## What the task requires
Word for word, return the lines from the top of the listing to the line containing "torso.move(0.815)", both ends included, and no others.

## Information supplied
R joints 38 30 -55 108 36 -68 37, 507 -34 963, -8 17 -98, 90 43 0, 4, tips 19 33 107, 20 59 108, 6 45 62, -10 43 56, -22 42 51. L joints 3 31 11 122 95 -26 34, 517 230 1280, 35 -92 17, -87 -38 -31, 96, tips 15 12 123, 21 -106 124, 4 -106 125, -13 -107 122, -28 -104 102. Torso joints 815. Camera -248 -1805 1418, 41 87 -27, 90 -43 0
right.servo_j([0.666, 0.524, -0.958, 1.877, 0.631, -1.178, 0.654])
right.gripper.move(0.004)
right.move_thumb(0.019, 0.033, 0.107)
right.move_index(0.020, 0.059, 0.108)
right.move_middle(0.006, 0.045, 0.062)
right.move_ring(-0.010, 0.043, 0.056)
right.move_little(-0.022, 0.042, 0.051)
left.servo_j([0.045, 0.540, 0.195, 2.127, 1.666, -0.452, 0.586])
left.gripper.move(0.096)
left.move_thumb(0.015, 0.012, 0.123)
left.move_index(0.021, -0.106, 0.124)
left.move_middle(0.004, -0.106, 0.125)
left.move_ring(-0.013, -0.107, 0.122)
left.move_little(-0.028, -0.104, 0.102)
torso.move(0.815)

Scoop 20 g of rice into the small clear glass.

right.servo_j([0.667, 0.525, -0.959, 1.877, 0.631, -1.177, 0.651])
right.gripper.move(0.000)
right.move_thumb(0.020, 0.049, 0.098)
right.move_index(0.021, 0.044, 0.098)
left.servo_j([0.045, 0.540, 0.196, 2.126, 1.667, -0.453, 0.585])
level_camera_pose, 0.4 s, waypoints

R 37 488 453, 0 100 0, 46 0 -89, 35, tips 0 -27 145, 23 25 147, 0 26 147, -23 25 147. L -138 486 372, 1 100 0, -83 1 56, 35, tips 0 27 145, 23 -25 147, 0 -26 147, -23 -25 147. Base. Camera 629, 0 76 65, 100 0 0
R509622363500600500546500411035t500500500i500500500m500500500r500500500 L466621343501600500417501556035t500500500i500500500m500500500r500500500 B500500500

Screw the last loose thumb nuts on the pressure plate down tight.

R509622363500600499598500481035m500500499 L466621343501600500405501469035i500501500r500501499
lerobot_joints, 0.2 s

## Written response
R joints 38 30 -55 108 36 -68 37, 507 -34 963, -8 17 -98, 90 43 0, 4, tips 19 33 107, 20 59 108, 6 45 62, -10 43 56, -22 42 51. L joints 3 31 11 122 95 -26 34, 517 230 1280, 35 -92 17, -87 -38 -31, 96, tips 15 12 123, 21 -106 124, 4 -106 125, -13 -107 122, -28 -104 102. Torso joints 815. Camera -248 -1805 1418, 41 87 -27, 90 -43 0
right.servo_j([0.666, 0.524, -0.958, 1.877, 0.631, -1.178, 0.654])
right.gripper.move(0.004)
right.move_thumb(0.019, 0.033, 0.107)
right.move_index(0.020, 0.059, 0.108)
right.move_middle(0.006, 0.045, 0.062)
right.move_ring(-0.010, 0.043, 0.056)
right.move_little(-0.022, 0.042, 0.051)
left.servo_j([0.045, 0.540, 0.195, 2.127, 1.666, -0.452, 0.586])
left.gripper.move(0.096)
left.move_thumb(0.015, 0.012, 0.123)
left.move_index(0.021, -0.106, 0.124)
left.move_middle(0.004, -0.106, 0.125)
left.move_ring(-0.013, -0.107, 0.122)
left.move_little(-0.028, -0.104, 0.102)
torso.move(0.815)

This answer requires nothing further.